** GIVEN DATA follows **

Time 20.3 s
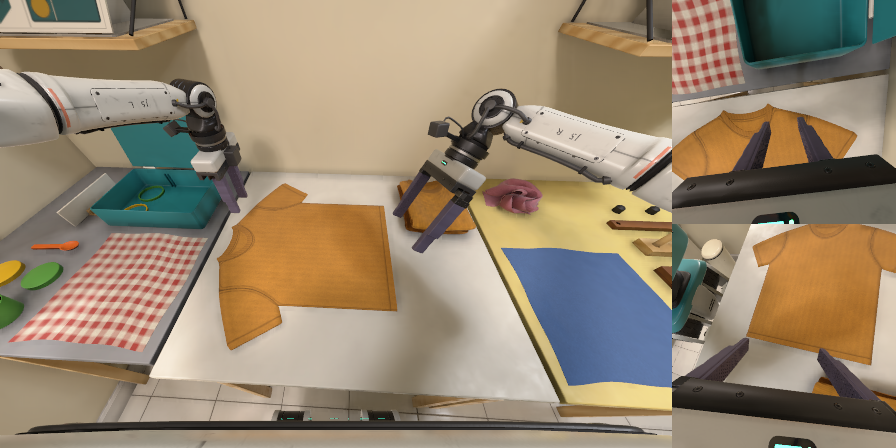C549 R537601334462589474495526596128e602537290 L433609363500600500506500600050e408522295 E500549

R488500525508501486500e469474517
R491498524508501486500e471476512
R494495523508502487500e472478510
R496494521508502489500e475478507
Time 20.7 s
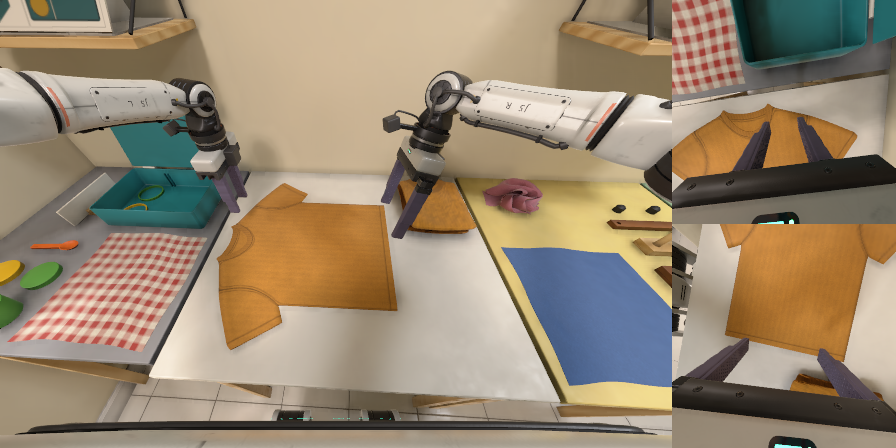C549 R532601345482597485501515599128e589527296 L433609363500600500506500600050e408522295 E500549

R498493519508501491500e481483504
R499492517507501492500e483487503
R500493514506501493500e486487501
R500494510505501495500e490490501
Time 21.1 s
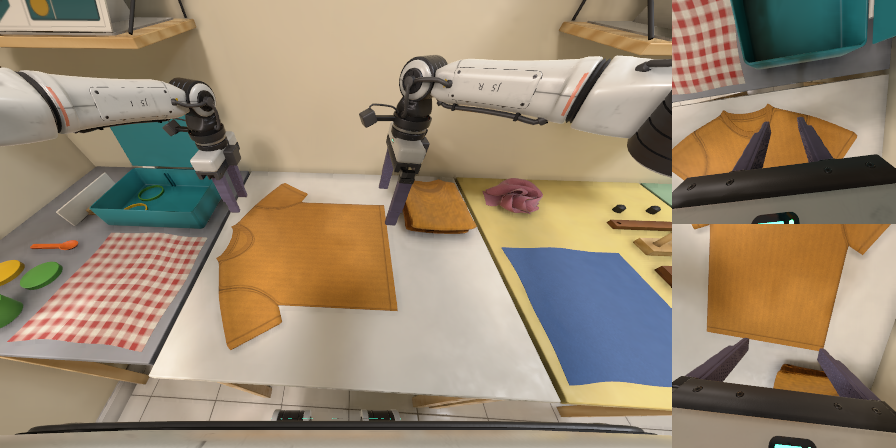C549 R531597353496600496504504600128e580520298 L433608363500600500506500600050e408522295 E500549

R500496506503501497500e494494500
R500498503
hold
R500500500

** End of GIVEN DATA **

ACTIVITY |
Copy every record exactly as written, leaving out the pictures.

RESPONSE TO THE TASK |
Time 20.3 s
C549 R537601334462589474495526596128e602537290 L433609363500600500506500600050e408522295 E500549

R488500525508501486500e469474517
R491498524508501486500e471476512
R494495523508502487500e472478510
R496494521508502489500e475478507
Time 20.7 s
C549 R532601345482597485501515599128e589527296 L433609363500600500506500600050e408522295 E500549

R498493519508501491500e481483504
R499492517507501492500e483487503
R500493514506501493500e486487501
R500494510505501495500e490490501
Time 21.1 s
C549 R531597353496600496504504600128e580520298 L433608363500600500506500600050e408522295 E500549

R500496506503501497500e494494500
R500498503
hold
R500500500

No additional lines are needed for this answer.